Freeman Dyson on Do-It-Yourself Biotech and Extraterrestrial Life

Physicist Freeman Dyson gave a TED talk where he suggests that in the future there will be do-it-yourself biotechnology kits for the home geneticist, and that this is a necessary for the future acceptance of biotech by the general population.

“We should follow the model that has been so successful with the electronic industry.” Dyson said. “What really turned computers into a great success in the world as a whole was toys. As soon as computers became toys, when the kids could come home and play with them, then the industry took off. That has to happen with biotech.”
He does acknowledge that he doesn't really know that much about biotechnology, and so it's understandable that he misses an important point: biotech "toys" involve the manipulation of living and (often) breathing life forms. Accidentally creating an genetically engineered dog that is in constant pain is fundamentally different than mis-soldering a capacitor to a motherboard. And the release of genetically engineered animals, plants and microbes has the potential to cause significant environmental damage. Messing with biology just isn't the same as toying with electronics.

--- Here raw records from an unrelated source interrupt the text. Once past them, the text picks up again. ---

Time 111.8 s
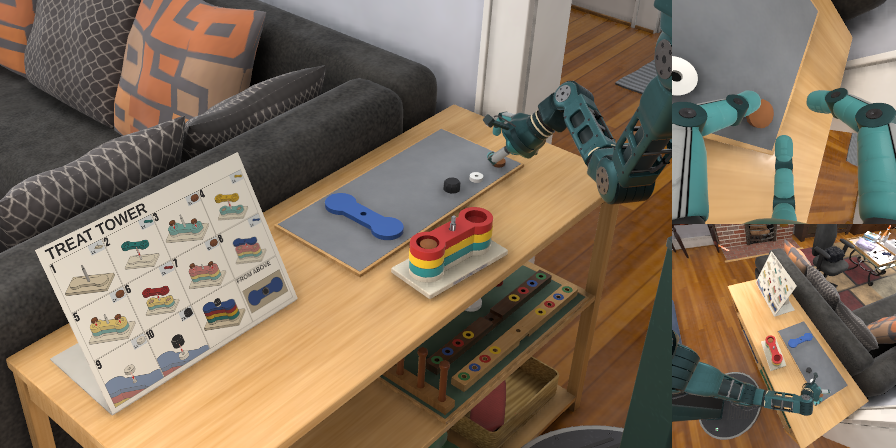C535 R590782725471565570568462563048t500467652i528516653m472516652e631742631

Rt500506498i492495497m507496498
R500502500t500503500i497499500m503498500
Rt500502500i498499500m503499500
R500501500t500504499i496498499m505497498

The rest of Dyson's talk mostly focuses about the search for extraterrestrial life on Europa by shining a bright light on the surface, which is kind of a nifty if unlikely to be successful idea. "Look for what is detectable, not for what is probable" is his philosophy.
Hopefully, if we do end up finding life on Europa it goes a bit better than Clarke predicted in 2010: Odyssey Two, where humans are ordered to stay away from that moon so as not to disturb the life there.

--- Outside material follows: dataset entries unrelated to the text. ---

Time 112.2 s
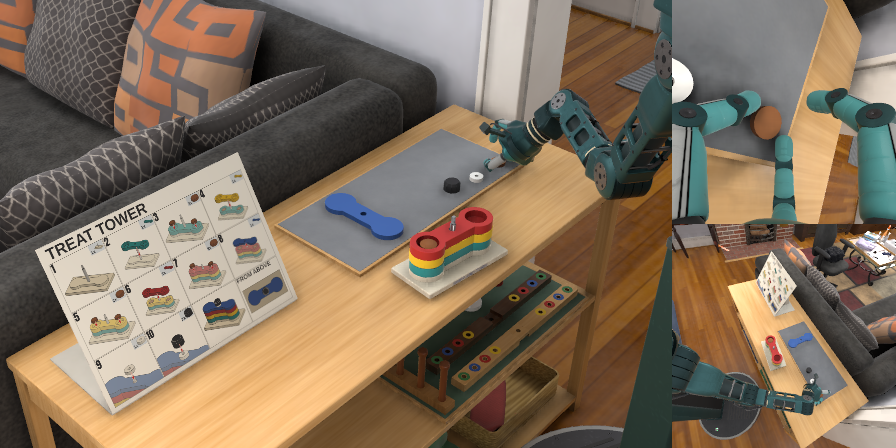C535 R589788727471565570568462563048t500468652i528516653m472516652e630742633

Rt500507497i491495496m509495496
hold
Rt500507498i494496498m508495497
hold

The last bit of Dyson's talk is about possible life in the Kuiper belt, which - if it exists at all - he believes will be quite widespread. Such life would be adapted to living in the extremely cold vacuum of space. This is not a new idea from him. In a talk he gave in 2000, he not only talked about the possibility that life that already exists among the asteroids, but that Earth life might be adapted to live under those conditions too:
The jump from breathing air to living in a vacuum is no greater than the jump from breathing water to breathing air. Plants and animals will need some genetic engineering to be at home in a vacuum. Plants will need new organs of photosynthesis that produce liquid or solid peroxides instead of oxygen gas. Animals will need new organs of respiration to take in oxygen in the form of peroxides instead of from air. Instead of lungs, animals would have an organ like a liver that dissociates peroxides slowly into molecular oxygen and feeds the oxygen into the blood.
Both plants and animals will need stronger skin to hold internal pressure and prevent their blood from boiling. The vapor pressure of water at blood temperature is quite small, so the skin will not need to be thick to hold it. In cold places far from the sun, animals will need thicker layers of fur and plants will need thicker layers of bark to provide thermal insulation. This will be a challenge for plant and animal breeders, but with a mastery of the techniques of genetic engineering they should be able to do it.
While that sounds fairly far-fetched, perhaps children that grow up playing with bioengineering kits will be able to solve any technical problems for developing life adapted to space.